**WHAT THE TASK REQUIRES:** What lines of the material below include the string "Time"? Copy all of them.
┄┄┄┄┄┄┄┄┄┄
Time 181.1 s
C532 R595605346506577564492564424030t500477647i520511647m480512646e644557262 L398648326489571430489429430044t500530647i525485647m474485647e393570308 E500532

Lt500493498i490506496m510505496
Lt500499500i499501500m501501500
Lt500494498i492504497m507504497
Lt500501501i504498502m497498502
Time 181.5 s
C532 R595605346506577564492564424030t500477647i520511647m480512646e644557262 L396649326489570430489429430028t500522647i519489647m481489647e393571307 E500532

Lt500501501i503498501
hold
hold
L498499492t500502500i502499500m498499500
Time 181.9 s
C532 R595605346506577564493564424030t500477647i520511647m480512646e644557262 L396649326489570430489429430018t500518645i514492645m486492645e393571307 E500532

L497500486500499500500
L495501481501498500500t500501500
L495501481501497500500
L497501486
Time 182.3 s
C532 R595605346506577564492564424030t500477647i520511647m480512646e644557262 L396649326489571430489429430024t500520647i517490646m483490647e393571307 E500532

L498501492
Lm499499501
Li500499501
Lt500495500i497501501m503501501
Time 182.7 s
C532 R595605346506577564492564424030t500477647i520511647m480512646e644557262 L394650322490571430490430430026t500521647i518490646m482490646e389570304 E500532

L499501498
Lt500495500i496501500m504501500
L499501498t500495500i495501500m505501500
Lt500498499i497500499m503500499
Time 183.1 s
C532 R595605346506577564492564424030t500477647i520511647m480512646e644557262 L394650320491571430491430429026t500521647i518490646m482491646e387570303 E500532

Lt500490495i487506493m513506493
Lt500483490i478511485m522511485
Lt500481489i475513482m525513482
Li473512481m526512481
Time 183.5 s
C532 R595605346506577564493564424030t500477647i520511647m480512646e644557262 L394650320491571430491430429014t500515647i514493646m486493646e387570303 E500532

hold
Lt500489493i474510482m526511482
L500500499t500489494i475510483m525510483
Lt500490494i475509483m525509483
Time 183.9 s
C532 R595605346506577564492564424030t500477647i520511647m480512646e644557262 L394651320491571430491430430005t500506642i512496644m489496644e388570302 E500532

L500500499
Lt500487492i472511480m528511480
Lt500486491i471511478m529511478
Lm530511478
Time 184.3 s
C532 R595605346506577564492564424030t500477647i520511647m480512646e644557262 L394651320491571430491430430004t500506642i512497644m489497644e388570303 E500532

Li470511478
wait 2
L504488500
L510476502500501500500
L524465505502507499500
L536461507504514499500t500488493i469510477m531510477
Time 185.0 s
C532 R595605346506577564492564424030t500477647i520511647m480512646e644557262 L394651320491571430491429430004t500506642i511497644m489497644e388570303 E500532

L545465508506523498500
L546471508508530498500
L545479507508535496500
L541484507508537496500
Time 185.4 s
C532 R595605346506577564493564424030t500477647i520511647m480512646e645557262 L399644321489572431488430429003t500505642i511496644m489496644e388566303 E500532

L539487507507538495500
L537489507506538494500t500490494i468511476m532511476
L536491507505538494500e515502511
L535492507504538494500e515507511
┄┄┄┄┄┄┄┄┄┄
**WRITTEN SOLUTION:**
Time 181.1 s
Time 181.5 s
Time 181.9 s
Time 182.3 s
Time 182.7 s
Time 183.1 s
Time 183.5 s
Time 183.9 s
Time 184.3 s
Time 185.0 s
Time 185.4 s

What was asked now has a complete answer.